Ini dinyatakan Komisi XII DPR, dalam rapat dengan PT Pertamina Patra Niaga dan sejumlah produsen BBM dan operator SPBU, Rabu, 26 Februari 2025.
"Selain di sini, dengan difasilitasi oleh pimpinan Komisi, nanti (PT Pertamina Patra Niaga) konferensi pers," ujar Anggota Komisi XII DPR Ramson Siagian, kompleks parlemen, Senayan, Jakarta.
"Semua nanti di sini (yang rapat) ikut, bahwa yang lain-lain apa yang dijelaskan Pertamina Patra Niaga itu benar," imbuhnya.
Hal ini harus dilakukan, kata Ramson, agar tak menjadi opini buruk bagi Pertamina Patra Niaga maupun pemerintah. Apalagi sampai muncul narasi bahwa masyarakat merasa dibohongi dengan adanya pengoplosan tersebut.
"Supaya jangan menjadi opini negatif ke publik. Nanti publik merasa dibohongi bahaya juga ini," tuturnya.
"Jadi perlu langsung diklarifikasi oleh Pertamina Patra Niaga," imbuh Ramson.
Klarifikasi dilakukan, agar semua pihak tenang. Masyarakat pun merasa aman.
Jangan sampai, lanjut Ramson, Prabowo sampai turun tangan memberikan penjelasan ke masyarakat.

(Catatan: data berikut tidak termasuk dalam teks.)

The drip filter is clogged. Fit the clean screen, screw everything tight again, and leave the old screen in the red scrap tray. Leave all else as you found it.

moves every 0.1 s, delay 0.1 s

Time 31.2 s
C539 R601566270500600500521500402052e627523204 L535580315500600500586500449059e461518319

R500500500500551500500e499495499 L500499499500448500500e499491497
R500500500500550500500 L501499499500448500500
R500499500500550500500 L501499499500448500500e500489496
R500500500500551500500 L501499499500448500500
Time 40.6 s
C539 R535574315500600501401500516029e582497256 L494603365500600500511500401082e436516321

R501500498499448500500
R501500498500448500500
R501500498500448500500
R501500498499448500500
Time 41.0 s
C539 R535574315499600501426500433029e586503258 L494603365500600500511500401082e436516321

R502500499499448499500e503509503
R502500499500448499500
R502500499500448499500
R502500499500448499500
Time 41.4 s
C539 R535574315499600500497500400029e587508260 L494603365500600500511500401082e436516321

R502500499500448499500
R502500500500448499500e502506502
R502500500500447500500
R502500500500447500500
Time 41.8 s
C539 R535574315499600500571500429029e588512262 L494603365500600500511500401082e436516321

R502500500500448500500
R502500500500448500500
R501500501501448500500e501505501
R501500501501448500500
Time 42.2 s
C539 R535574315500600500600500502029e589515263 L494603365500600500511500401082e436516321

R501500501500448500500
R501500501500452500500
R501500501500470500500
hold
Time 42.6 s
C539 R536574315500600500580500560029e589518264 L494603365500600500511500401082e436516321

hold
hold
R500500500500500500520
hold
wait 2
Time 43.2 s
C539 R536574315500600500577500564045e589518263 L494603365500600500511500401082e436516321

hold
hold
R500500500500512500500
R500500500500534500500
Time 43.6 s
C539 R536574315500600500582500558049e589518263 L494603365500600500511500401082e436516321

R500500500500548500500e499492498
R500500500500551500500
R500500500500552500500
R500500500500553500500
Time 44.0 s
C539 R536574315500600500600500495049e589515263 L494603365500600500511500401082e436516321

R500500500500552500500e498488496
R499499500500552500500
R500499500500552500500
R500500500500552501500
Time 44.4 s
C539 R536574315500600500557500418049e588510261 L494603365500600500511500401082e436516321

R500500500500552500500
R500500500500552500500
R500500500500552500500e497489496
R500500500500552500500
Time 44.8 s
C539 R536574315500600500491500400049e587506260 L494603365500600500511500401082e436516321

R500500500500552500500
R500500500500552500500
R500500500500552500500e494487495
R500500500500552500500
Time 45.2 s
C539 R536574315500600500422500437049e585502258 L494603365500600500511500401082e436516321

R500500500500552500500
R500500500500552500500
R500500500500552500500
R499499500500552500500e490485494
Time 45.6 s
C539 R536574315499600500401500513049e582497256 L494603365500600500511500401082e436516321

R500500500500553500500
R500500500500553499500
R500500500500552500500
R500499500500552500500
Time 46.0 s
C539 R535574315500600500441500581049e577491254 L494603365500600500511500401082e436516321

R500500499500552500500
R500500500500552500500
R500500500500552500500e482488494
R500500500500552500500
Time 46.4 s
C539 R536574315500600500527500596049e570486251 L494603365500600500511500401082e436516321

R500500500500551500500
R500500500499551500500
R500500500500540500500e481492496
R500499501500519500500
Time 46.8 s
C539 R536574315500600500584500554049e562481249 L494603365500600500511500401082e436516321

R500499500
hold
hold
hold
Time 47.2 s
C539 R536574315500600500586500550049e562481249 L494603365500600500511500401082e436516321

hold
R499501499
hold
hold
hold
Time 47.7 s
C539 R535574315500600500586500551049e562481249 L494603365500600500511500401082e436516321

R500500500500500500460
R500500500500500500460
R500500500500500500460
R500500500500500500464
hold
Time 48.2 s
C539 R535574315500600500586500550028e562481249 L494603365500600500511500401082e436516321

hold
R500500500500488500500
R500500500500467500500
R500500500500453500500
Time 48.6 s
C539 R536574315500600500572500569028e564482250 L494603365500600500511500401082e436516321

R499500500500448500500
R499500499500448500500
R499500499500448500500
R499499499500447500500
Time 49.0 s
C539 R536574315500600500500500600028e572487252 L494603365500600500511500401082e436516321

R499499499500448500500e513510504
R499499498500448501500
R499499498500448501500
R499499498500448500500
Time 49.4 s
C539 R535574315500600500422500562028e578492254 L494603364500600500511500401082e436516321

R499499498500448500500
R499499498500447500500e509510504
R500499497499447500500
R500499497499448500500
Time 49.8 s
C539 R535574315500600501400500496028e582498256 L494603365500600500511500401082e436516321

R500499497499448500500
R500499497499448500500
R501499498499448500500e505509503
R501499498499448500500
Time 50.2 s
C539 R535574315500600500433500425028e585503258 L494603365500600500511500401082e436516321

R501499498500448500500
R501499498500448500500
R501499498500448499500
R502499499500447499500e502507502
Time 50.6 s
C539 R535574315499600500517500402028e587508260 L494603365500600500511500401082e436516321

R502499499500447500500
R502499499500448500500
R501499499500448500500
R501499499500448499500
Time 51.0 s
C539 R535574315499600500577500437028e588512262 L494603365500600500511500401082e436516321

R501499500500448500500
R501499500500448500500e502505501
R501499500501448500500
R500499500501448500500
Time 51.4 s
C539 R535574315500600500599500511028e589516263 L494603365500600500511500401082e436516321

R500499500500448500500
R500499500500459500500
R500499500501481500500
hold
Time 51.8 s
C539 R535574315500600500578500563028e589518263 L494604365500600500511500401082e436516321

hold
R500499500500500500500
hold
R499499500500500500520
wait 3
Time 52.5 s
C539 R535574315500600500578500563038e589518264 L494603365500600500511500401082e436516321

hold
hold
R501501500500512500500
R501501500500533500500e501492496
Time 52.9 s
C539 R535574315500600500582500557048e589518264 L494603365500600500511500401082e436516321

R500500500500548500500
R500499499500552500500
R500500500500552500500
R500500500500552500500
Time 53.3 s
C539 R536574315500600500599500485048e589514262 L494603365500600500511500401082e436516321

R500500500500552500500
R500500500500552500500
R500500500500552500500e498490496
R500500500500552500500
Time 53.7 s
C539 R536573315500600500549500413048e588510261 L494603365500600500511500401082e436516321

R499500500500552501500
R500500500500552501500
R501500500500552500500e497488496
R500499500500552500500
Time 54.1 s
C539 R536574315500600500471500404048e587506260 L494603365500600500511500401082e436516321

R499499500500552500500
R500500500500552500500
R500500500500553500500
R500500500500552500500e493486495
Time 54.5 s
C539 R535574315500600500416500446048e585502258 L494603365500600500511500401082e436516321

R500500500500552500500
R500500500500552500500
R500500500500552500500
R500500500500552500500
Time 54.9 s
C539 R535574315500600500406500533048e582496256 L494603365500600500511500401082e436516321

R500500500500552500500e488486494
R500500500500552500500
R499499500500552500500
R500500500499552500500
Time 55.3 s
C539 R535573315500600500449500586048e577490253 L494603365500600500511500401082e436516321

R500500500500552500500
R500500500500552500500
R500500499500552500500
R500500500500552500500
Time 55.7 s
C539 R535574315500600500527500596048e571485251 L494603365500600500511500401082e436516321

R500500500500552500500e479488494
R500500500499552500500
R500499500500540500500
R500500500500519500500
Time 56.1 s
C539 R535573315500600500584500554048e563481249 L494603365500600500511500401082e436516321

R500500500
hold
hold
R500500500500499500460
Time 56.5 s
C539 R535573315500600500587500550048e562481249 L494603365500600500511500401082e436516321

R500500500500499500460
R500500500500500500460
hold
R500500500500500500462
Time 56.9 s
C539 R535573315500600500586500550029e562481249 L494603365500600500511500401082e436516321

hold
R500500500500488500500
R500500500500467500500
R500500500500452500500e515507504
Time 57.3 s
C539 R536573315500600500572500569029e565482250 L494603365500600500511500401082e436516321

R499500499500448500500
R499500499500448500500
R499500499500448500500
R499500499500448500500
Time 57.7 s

Sebab, pemerintahan Prabowo sangat memberikan perhatian besar terhadap segala persoalan rakyat.
"Karena memang pemerintahan Bapak Presiden Prabowo Subianto sangat memperhatikan kepentingan rakyat, termasuk soal ini juga," kata dia.
"Jadi harus diklarifikasi juga. Jangan sampai Bapak Presiden harus mengklarifikasi soal itu," lanjut dia.
Diketahui, informasi mengenai Pertalite yang dioplos menjadi Pertamax ini, pertama kali diungkap oleh Kejaksaan Agung (Kejagung). Ini merupakan modus dari kasus korupsi tata kelola minyak mentah dan produk kilang pada PT Pertamina Subholding dan Kontraktor Kontrak Kerja Sama (KKKS) tahun 2018-2023.
Dalam kasus ini, Direktur Utama PT Pertamina Patra Niaga Riva Siahaan dan enam orang lainnya ditetapkan sebagai tersangka korupsi. Kasus ini diperkirakan merugikan keuangan negara Rp 193,7 triliun.